In a report published Thursday, analysts at Bank of America Global Research led by Mary Ann Bartels estimate that by the end of next year assets in ETFs will top $5 trillion. ETF asset growth has averaged 25% per year for the last decade. This growth rate has been "fairly consistent," according to BofA, and indicates an investing trend that isn't likely to slow down anytime soon.
By the end of next decade, this leaves the firm estimating that assets held in exchange-traded funds will total $50 trillion. That is 50 followed by 12 zeroes.
"A number of factors are likely to drive robust growth in ETF assets in 2020," the firm writes, "including continued momentum for the ongoing shift from passive to active, increased awareness of the ETF structure as offering attractive tax efficiency, low cost, liquidity and transparency characteristics."

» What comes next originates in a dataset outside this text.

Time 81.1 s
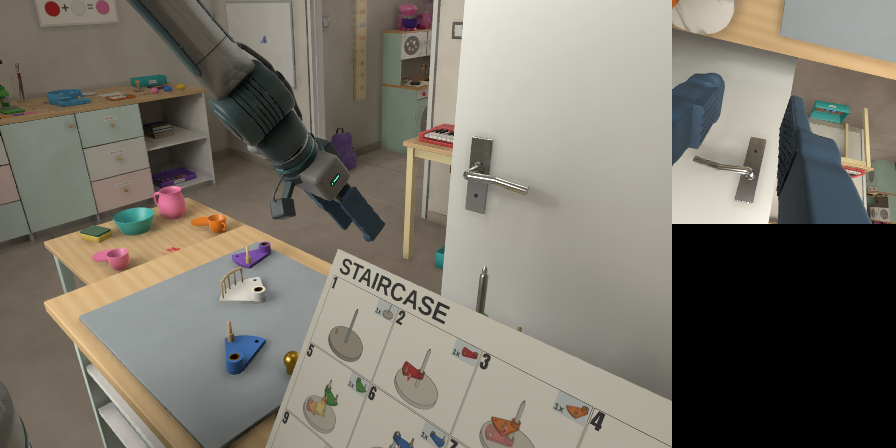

The firm also notes that its "relatively constructive" market views should support ETF asset growth next year.
But the ETF revolution isn't really about the market view so much as it is investors taking advantage of the only free lunch available in the market: lower fees.
BofA notes that in 2009, 31% of ETF assets were held in the cheapest funds. By 2019, the ratio had jumped to 52%. And this coming during a decade when assets in ETFs went from around $770 billion to $4.3 trillion.
The total amount of ETF assets in funds with the lowest expense ratio is now roughly three times what the entire universe of ETFs held a decade ago.
ETFs are also often conflated with the rise in passive investing. But not all passive investments are ETFs and not all ETFs are passive investments. The original Vanguard S&P 500 tracking index fund is a mutual fund, for instance.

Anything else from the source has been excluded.